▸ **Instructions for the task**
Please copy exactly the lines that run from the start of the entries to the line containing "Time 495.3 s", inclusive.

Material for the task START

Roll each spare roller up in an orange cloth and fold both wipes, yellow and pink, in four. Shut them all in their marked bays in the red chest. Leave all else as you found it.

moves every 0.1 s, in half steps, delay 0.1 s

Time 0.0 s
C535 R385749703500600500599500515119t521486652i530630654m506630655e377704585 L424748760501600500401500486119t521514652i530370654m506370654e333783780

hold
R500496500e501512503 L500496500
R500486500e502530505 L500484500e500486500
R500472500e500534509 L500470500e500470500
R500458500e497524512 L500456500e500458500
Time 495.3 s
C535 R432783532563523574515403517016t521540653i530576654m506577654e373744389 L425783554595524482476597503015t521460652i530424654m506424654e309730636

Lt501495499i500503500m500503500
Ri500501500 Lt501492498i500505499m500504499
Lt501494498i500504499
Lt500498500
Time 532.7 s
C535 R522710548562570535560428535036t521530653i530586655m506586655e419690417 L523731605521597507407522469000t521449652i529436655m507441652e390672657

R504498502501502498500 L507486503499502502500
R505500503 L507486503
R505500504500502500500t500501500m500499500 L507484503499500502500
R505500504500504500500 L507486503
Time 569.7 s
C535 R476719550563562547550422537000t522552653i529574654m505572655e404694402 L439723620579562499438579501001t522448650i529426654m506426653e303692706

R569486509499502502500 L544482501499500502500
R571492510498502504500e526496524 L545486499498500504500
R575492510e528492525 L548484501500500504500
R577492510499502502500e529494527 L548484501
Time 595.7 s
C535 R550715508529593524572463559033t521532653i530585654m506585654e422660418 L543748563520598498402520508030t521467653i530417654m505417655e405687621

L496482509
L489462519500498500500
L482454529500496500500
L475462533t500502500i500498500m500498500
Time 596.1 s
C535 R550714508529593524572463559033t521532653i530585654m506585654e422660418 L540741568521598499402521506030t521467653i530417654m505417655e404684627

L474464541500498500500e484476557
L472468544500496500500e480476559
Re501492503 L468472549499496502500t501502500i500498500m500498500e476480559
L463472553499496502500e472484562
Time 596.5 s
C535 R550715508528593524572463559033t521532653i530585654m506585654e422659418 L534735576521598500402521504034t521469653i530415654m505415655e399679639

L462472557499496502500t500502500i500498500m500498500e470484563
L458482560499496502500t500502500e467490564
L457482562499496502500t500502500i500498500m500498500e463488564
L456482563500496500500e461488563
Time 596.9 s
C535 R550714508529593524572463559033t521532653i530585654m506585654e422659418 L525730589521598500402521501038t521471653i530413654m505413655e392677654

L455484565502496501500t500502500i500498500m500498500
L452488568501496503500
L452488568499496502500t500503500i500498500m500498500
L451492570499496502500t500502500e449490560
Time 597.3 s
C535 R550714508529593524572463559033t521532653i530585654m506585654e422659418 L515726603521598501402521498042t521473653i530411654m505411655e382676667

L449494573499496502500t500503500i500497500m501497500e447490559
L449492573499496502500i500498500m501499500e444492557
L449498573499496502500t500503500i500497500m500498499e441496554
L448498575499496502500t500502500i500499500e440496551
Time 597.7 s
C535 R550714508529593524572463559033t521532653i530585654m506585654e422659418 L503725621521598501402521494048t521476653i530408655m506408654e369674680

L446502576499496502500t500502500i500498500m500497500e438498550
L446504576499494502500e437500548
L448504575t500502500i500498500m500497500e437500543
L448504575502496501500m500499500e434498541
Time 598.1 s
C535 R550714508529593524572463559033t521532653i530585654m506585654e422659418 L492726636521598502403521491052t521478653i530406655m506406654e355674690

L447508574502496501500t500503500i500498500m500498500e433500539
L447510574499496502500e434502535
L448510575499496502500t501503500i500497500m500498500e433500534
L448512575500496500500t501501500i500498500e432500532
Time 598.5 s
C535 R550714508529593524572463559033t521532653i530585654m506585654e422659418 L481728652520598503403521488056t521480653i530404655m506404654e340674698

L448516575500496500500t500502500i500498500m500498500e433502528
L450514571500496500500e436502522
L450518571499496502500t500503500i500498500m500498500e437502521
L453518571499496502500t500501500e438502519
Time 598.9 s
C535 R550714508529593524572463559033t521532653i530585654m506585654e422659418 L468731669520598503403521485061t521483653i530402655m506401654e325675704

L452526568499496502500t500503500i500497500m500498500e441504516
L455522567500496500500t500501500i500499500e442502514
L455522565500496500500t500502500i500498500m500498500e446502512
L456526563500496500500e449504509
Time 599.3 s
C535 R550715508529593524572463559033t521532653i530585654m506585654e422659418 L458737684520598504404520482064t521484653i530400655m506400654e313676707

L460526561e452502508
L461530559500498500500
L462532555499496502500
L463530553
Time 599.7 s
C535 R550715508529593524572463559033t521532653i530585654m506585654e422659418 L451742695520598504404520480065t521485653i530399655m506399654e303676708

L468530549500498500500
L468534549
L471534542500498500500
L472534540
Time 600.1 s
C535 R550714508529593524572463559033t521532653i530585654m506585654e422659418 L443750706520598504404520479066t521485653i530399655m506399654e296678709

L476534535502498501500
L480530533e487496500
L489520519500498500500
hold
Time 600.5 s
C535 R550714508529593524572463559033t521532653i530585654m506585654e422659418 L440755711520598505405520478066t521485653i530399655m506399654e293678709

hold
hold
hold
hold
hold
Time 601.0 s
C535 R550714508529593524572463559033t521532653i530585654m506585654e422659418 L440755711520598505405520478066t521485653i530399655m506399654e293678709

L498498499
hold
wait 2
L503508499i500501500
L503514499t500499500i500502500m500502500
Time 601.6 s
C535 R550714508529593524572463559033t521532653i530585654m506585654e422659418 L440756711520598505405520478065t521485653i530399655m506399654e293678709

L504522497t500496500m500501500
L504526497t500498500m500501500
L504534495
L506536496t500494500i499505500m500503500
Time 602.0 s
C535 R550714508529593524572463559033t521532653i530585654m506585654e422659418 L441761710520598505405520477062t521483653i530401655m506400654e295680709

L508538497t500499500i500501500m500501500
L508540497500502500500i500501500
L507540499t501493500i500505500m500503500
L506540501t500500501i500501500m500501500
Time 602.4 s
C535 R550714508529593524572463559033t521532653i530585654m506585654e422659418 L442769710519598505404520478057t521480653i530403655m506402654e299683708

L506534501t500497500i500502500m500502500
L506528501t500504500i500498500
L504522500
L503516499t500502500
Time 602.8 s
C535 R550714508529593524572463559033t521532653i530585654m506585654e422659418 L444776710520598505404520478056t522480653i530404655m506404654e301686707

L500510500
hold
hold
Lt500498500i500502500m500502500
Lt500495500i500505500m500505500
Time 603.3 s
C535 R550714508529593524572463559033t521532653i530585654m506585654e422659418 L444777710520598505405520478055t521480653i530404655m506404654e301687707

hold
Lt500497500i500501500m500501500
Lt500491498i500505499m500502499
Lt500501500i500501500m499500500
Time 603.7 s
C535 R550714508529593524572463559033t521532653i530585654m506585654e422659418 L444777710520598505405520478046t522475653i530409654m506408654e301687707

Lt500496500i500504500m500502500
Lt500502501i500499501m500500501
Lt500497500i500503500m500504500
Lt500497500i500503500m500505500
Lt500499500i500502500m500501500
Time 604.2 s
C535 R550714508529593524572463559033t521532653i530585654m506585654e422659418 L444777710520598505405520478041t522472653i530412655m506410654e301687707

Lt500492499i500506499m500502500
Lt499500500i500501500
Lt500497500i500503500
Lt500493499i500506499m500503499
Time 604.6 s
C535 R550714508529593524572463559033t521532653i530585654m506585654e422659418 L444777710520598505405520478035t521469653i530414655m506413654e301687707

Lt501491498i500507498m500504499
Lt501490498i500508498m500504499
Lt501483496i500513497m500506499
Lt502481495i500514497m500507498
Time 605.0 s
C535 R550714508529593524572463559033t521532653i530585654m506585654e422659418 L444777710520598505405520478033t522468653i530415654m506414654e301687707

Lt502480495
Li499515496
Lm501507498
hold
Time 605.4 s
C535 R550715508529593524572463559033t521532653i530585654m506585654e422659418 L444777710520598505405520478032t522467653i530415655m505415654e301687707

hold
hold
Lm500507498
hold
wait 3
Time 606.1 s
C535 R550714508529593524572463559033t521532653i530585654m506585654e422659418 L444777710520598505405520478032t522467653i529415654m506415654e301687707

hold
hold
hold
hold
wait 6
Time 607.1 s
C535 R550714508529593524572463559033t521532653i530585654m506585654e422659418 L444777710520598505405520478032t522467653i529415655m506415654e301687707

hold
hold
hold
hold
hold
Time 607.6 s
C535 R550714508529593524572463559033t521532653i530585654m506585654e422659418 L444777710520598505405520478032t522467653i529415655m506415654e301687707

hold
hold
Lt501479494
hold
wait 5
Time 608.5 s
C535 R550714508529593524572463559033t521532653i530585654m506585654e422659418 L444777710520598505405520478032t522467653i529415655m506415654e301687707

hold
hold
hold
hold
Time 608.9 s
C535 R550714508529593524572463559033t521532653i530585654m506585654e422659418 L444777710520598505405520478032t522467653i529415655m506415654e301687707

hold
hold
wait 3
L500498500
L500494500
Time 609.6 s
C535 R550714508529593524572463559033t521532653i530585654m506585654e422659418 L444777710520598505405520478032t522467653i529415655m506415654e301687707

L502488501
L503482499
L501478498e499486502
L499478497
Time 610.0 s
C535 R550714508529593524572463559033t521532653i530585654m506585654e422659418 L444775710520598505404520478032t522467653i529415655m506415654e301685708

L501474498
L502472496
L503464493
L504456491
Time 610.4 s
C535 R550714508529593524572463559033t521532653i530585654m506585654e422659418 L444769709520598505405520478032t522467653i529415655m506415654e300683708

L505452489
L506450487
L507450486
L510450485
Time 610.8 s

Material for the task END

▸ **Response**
Roll each spare roller up in an orange cloth and fold both wipes, yellow and pink, in four. Shut them all in their marked bays in the red chest. Leave all else as you found it.

moves every 0.1 s, in half steps, delay 0.1 s

Time 0.0 s
C535 R385749703500600500599500515119t521486652i530630654m506630655e377704585 L424748760501600500401500486119t521514652i530370654m506370654e333783780

hold
R500496500e501512503 L500496500
R500486500e502530505 L500484500e500486500
R500472500e500534509 L500470500e500470500
R500458500e497524512 L500456500e500458500
Time 495.3 s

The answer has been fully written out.